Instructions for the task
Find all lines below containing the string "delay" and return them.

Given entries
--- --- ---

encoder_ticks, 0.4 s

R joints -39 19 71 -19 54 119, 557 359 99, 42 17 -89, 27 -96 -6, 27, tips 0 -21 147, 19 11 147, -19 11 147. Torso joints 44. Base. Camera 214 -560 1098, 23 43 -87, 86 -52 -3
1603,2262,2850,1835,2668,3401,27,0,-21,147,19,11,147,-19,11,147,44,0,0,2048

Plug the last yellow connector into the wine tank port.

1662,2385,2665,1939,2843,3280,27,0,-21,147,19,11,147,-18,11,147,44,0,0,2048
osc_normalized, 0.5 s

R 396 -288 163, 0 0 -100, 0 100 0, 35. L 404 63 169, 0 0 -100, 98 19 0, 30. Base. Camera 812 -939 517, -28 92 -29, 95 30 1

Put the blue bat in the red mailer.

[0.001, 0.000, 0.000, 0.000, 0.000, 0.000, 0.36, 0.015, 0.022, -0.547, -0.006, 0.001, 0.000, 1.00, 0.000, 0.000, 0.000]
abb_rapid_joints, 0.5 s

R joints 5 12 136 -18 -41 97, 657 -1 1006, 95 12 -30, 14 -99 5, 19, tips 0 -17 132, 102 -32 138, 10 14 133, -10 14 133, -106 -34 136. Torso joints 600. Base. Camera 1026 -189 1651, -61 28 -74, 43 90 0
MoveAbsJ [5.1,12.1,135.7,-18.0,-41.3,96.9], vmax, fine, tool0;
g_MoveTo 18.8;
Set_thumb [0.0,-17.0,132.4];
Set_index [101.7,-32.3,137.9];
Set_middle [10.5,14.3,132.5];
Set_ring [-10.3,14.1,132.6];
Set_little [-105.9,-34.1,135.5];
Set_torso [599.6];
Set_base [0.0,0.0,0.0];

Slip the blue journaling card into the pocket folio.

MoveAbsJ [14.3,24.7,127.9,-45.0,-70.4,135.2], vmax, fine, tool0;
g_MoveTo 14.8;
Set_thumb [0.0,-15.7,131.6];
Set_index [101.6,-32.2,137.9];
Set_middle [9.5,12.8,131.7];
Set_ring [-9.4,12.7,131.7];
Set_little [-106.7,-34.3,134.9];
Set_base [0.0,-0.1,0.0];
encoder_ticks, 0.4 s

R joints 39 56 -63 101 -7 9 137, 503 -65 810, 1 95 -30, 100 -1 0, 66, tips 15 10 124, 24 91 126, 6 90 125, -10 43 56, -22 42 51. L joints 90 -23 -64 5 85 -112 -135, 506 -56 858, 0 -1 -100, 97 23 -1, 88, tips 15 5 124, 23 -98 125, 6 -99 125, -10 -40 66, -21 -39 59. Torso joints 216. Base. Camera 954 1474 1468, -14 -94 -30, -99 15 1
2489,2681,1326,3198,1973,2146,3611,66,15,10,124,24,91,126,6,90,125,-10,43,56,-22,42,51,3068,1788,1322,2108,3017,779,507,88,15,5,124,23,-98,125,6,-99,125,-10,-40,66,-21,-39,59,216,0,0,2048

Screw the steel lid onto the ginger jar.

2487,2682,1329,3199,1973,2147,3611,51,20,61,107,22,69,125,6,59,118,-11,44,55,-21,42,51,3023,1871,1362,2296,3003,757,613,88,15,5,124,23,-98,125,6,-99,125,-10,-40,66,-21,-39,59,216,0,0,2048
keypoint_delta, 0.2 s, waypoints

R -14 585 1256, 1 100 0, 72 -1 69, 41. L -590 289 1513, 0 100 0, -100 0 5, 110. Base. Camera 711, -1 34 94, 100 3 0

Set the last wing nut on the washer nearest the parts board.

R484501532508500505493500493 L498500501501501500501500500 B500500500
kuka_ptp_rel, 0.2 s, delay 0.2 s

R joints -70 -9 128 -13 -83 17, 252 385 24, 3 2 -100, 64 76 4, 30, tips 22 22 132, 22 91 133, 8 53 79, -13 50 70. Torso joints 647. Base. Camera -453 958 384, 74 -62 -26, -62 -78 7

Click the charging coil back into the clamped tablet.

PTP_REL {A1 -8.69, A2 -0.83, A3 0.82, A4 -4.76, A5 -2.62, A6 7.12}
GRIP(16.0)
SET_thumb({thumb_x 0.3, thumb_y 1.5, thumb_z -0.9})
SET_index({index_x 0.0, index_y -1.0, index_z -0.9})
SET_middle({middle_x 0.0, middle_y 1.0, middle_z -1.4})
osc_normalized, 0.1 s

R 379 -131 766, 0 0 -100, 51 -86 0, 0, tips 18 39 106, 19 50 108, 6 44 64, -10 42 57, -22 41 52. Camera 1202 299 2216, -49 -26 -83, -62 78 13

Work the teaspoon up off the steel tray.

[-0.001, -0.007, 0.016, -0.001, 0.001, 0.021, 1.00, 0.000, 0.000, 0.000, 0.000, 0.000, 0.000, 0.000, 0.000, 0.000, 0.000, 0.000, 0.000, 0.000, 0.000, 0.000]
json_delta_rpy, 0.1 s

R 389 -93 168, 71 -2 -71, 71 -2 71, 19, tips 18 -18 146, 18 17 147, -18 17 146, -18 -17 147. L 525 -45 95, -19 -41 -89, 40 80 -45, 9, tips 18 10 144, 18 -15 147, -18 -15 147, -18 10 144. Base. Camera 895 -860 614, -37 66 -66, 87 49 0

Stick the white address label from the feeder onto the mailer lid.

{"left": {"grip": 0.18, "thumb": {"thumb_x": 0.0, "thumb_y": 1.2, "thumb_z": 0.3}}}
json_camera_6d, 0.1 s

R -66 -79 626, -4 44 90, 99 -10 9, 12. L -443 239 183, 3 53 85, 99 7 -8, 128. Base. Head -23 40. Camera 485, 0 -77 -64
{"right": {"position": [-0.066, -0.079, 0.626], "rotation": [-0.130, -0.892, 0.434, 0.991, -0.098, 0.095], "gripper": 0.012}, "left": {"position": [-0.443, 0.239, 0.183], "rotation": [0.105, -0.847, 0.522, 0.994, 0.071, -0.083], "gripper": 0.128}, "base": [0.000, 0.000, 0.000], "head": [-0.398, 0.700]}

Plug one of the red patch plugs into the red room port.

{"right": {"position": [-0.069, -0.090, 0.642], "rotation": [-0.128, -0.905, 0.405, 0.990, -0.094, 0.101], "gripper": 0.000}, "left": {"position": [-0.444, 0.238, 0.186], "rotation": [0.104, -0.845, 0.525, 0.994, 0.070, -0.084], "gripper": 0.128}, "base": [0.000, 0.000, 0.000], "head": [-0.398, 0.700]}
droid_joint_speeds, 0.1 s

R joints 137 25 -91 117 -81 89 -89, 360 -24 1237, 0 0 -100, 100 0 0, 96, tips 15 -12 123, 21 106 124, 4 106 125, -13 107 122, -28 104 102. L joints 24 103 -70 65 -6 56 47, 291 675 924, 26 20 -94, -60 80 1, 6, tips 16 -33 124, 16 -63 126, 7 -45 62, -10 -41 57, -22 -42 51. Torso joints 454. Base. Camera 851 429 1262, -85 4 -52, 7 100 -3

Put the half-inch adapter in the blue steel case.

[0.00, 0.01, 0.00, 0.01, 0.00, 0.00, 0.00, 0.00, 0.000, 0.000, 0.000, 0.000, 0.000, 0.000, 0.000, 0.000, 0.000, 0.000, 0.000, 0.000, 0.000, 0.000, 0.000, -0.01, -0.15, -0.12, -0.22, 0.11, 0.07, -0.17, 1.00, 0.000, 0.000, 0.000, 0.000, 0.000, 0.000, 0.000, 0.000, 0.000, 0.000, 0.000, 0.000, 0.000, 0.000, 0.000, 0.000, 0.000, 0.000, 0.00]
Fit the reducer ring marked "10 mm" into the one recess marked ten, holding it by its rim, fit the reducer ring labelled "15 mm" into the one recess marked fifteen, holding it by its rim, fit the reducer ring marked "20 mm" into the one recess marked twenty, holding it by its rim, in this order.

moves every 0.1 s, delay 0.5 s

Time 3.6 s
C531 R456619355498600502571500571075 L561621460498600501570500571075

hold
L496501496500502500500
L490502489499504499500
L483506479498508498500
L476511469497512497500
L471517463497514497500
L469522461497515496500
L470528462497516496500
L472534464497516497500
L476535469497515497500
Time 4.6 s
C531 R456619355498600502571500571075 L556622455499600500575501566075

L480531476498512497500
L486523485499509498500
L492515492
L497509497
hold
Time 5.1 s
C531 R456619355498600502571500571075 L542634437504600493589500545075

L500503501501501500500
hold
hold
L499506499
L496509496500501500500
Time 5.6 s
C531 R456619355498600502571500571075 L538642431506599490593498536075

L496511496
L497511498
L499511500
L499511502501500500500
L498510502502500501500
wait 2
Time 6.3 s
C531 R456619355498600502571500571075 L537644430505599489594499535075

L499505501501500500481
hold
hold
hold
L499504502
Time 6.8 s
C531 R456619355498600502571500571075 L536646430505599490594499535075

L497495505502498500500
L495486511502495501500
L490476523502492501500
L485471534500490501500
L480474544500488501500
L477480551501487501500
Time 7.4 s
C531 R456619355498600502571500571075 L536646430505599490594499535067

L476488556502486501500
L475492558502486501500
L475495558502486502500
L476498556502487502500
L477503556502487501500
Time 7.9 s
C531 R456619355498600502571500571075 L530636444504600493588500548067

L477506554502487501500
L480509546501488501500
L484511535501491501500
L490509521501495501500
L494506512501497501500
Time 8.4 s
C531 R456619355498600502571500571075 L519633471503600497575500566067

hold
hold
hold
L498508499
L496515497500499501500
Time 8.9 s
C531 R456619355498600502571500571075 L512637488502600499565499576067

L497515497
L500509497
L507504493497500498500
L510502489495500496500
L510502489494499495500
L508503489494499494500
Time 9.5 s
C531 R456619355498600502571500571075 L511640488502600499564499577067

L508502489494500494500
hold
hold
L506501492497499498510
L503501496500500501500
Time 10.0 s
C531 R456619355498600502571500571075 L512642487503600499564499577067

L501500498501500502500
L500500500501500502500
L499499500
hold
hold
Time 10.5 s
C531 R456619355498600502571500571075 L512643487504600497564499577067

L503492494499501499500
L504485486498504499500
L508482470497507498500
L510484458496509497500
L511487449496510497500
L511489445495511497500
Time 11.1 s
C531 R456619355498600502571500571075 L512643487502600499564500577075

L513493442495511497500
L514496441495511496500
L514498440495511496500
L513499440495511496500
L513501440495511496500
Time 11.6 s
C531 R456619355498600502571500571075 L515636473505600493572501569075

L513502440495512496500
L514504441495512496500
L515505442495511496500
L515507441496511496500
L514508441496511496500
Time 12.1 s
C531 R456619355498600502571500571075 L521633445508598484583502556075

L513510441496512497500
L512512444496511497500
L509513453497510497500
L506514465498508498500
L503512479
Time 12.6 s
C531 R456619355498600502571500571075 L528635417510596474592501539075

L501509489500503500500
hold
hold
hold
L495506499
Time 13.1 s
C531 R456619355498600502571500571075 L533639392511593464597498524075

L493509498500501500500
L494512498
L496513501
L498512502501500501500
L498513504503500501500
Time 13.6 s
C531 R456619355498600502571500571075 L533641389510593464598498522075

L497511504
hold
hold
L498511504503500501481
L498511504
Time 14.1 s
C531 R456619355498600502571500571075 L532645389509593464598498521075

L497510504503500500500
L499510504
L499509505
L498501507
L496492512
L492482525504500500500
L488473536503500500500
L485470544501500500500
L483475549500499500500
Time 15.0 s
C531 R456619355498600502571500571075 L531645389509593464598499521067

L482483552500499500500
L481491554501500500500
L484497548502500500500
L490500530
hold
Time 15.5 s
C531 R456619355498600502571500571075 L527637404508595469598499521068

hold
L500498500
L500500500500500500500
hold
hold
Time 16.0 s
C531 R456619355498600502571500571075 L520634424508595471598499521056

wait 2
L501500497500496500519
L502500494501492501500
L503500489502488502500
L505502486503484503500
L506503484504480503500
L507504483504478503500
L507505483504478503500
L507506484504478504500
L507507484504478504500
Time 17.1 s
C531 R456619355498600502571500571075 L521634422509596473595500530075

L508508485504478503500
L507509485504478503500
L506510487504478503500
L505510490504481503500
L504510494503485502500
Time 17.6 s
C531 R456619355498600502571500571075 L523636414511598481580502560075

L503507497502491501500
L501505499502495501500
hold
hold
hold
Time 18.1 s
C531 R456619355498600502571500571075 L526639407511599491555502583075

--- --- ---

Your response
kuka_ptp_rel, 0.2 s, delay 0.2 s
moves every 0.1 s, delay 0.5 s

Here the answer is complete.